A tomografia computorizada é ainda considerada o exame de eleição para o diagnóstico desta entidade clínica, apesar da existência de outros exames complementares de diagnóstico como a radiografia simples, cintigrafia óssea ou a ressonância magnética.
No passado a excisão cirúrgica foi o tratamento preconizado para esta lesão. Hoje os tratamentos mais utilizados consistem em técnicas percutâneas, nomeadamente a ablação por radiofrequência.
Com o recente advento da artroscopia da anca, alguns autores já descreveram bons resultados utilizando esta técnica para a ressecção destas lesões.
Os autores descrevem um caso raro de um osteoma osteóide localizado na transição cabeça-colo femoral submetido a ressecção artroscópica com utilização de uma fresa. A recuperação clínica e funcional do doente foi completa.
A ressecção utilizando a fresa parece mais vantajosa do que a ressecção em bloco da lesão.
Apesar do número crescente de relatos de ressecções artroscópicas de osteomas osteóides, ainda faltam estudos comparativos entre as diferentes técnicas.
Palavras chave: Osteoma osteóide, artroscopia, anca, transição cabeça-colo femoral.
ABSTRACT
Osteoid osteoma is a small benign tumor, usually solitary and very painful. Infrequently has intraarticular or periarticular localization (5-13%), that may be associated with joint effusion, synovitis, degenerative changes, limitation of movement and muscle contractures.
Despite the existence of plain radiography, scintigraphy or MRI, CT scan is still considered to be the imaging method of choice for the diagnosis of this entity.
In the past surgery was the gold standard treatment. Nowadays minimally invasive percutaneous techniques are the cornerstone treatment, specifically radiofrequency ablation.
With the recent enthusiasm around hip arthroscopy, the resection of osteoid osteomas has been described in a few case reports with good results.
We report an unusual case of a femoral head-neck junction osteoid osteoma treated by arthroscopic burr resection, with the patient´s full recovery.
Burr resection seems to have some advantages over en bloc resection.
Although the reports of hip arthroscopic resection of osteoid osteoma are increasing, there is still lack comparative studies between the different techniques.

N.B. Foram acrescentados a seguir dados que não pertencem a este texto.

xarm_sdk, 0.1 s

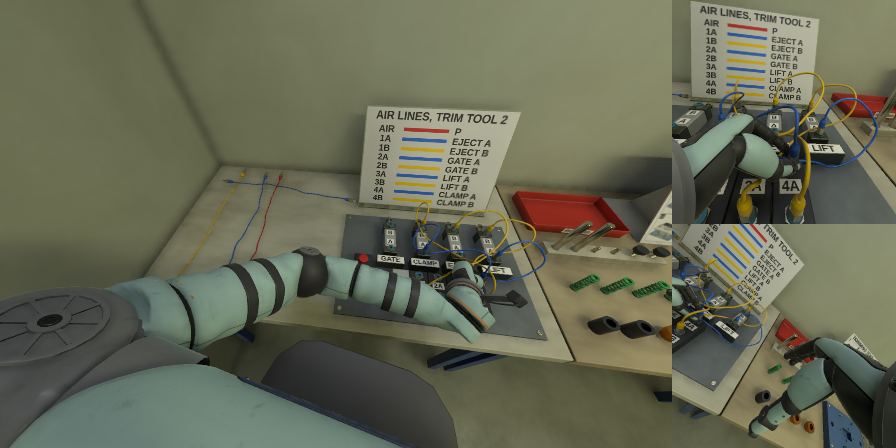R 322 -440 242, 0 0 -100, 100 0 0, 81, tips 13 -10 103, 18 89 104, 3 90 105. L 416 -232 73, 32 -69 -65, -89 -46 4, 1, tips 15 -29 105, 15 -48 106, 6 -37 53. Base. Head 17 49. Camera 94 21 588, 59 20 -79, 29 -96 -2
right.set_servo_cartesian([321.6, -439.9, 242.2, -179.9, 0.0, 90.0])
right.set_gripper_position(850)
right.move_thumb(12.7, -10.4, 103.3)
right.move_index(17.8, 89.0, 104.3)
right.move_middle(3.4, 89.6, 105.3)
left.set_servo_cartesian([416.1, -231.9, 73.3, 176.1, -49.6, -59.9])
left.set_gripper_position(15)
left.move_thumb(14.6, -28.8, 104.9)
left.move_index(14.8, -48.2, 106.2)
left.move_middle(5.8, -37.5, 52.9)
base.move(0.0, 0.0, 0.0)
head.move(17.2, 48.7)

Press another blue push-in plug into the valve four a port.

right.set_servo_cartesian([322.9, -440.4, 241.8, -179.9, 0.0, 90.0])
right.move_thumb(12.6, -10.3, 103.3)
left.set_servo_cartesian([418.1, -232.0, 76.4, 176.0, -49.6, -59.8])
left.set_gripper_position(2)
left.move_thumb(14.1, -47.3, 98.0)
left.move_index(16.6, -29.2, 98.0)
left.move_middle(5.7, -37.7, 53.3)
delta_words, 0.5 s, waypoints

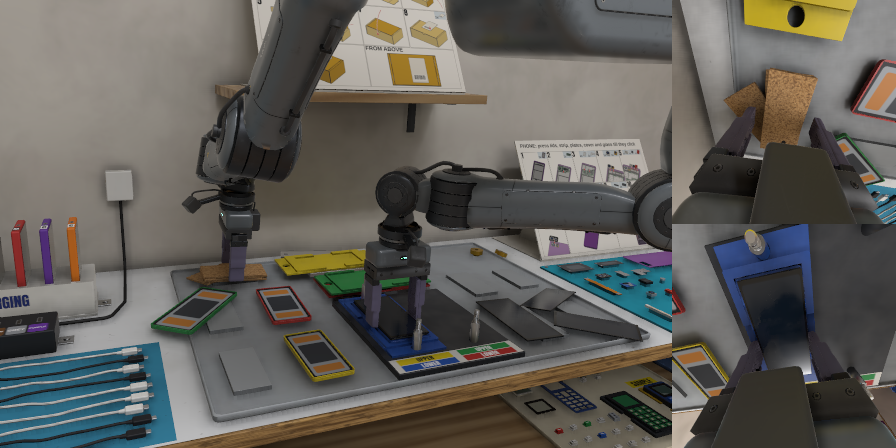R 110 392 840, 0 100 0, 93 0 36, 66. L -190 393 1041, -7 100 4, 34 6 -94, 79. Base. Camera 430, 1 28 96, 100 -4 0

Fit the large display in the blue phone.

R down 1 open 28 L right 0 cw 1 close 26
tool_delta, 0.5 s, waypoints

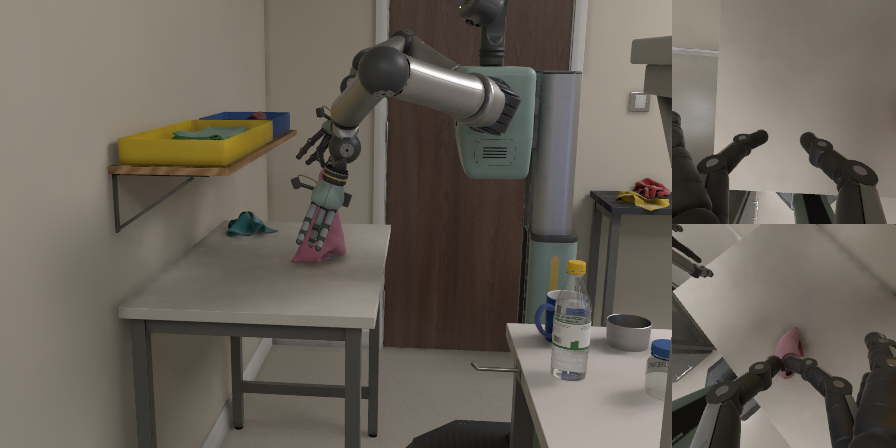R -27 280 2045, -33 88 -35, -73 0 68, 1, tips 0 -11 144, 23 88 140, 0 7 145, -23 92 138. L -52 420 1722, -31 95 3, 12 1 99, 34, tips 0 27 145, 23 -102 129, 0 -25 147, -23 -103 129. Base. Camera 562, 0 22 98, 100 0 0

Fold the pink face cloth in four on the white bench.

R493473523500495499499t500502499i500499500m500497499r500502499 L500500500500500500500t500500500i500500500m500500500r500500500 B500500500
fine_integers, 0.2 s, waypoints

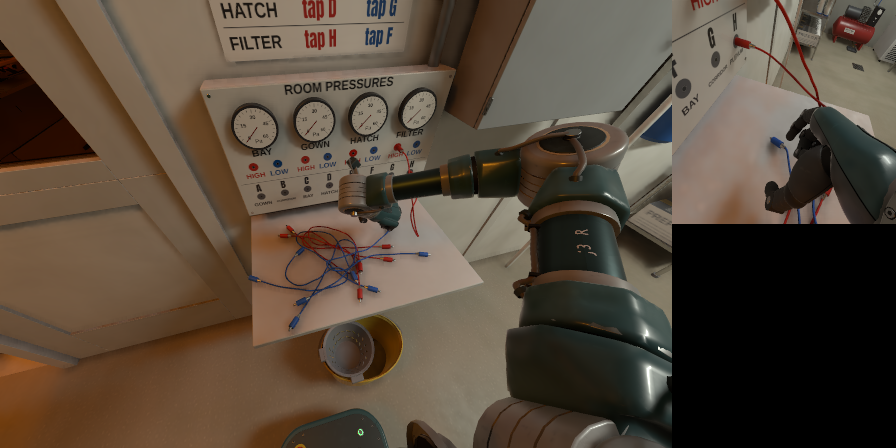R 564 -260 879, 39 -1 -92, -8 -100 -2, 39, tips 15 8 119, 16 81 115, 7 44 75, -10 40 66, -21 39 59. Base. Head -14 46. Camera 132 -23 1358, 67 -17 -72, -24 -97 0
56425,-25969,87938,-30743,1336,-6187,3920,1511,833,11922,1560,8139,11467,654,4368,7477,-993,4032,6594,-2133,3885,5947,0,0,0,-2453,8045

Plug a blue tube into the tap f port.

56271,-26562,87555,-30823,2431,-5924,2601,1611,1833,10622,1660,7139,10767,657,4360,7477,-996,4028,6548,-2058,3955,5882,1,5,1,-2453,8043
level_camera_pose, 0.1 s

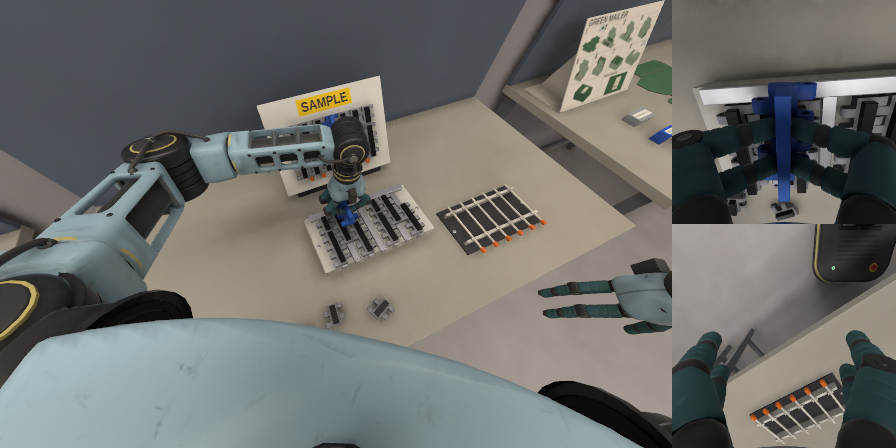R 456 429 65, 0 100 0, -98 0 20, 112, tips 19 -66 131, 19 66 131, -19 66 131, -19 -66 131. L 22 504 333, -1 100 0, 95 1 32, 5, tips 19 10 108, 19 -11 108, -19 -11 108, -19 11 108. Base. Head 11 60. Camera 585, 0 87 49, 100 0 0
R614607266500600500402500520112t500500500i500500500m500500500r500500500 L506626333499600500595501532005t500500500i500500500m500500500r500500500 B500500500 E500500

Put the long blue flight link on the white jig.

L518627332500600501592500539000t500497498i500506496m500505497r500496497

Key words: Osteoid osteoma, arthroscopy, hip, femoral head-neck junction.
INTRODUÇÃO
A entidade clínica designada osteoma osteoide foi descrita pela primeira vez por Jaffe[1-3] em 1935. É considerado um tumor ósseo benigno de pequenas dimensões que cursa frequentemente com dor intensa[2-7]. Esta lesão apresenta uma área central, o nidus, constituído essencialmente por tecido ósseo e osteoide circunscrito por um halo de tecido esclerótico[2-5].
Ocorre sobretudo como uma lesão solitária, apesar de estarem descritos casos de osteoma osteoides com mais de que um nidus circunscrito pelo mesmo halo de tecido esclerótico[2,6].
O tamanho diferencia-o do osteoblastoma, que apresenta sempre uma dimensão superior a 2 cm[2,3].
O osteoma osteoide não manifesta localmente um comportamento agressivo e não apresenta potencial para malignização[2,7].
É relativamente frequente em pacientes jovens, com idades compreendidas entre os 5 e os 25 anos, com uma relação sexo masculino:feminino de 2:1[2,4,5,7]. Constitui 10-12% de todos os tumores ósseos benignos e 3% de todos os tumores ósseos primários[2,3].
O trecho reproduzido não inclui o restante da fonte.